= Ostthüringer Zeitung =

German newspaper

The Ostthüringer Zeitung (OTZ) is a German newspaper covering eastern Thuringia with a head office in Gera. Together with the Thüringische Landeszeitung it has a daily circulation of 78,244 copies as of 2019, a 57.5% decrease since 1998.

Since the early 1990s the OTZ has been printed daily except Sundays in eastern Thuringia by the publisher Ostthüringer Zeitung Verlag, which is owned 40% by the Funke Mediengruppe. Together with the Thüringer Allgemeine (TA) and the Thüringische Landeszeitung (TLZ), it is part of the "Zeitungsgruppe Thüringen" sales network. The total circulation of the three publications as of 2019 is 220,306 copies. In some areas, such as Gera, Jena and the Saale-Holzland district, the OTZ and TLZ appear in parallel. In Gera, the OTZ and TLZ produce a common local section that differs only in layout and design. In Jena the OTZ and TLZ exist separately in Jena are still formally separate but since 2009 have produced common local section with minor differences.

Regional editions appear in Bad Lobenstein, Eisenberg, Gera, Greiz, Jena, Pößneck, Rudolstadt, Saalfeld, Schleiz, Schmölln, Stadtroda and Zeulenroda-Triebes.

== History ==
The OTZ arose indirectly from the Volkswacht, which was the official press organ of the Socialist Unity Party (SED) for the district of Gera. Across its twelve local editions, the Volkswacht had a total circulation of 215,200 copies.

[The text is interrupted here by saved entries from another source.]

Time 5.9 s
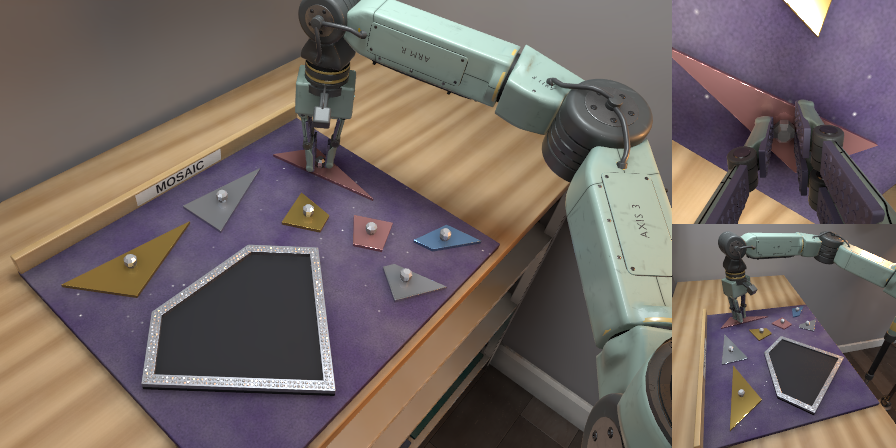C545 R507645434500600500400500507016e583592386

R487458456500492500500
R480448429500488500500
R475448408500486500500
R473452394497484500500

In the era of rapid change in 1989-1990, Dieter Hausold was elected as the new editor-in-chief of the Volkswacht on 8 January 1990. He resigned just 10 days later was replaced by Ullrich Erzigkeit, who enforced the separation from the SED and instituted a name change of the newspaper to the Ostthüringer Nachrichten (OTN). There were threats of murders and bombs. The letters to the editor section was widely read and the new parties and political movements were given the opportunity for self-expression. Erzigkeit was chief editor of the newspaper until the end of 2013, during which time it renamed itself after an acquisition to the Ostthüringer Zeitung.

Since 2010, the content of the OTZ has increasingly been integrated with its sister publications from the Mediengruppe Thüringen, the Thüringer Allgemeine (TA) and the Thüringische Landeszeitung.

At the end of 2013, the printing center in Löbichau was closed, which laid off more than 100 employees. Since then, the OTZ has been partly printed in the printing house of the Zeitungsgruppe Thüringen in Erfurt and partly in Chemnitz.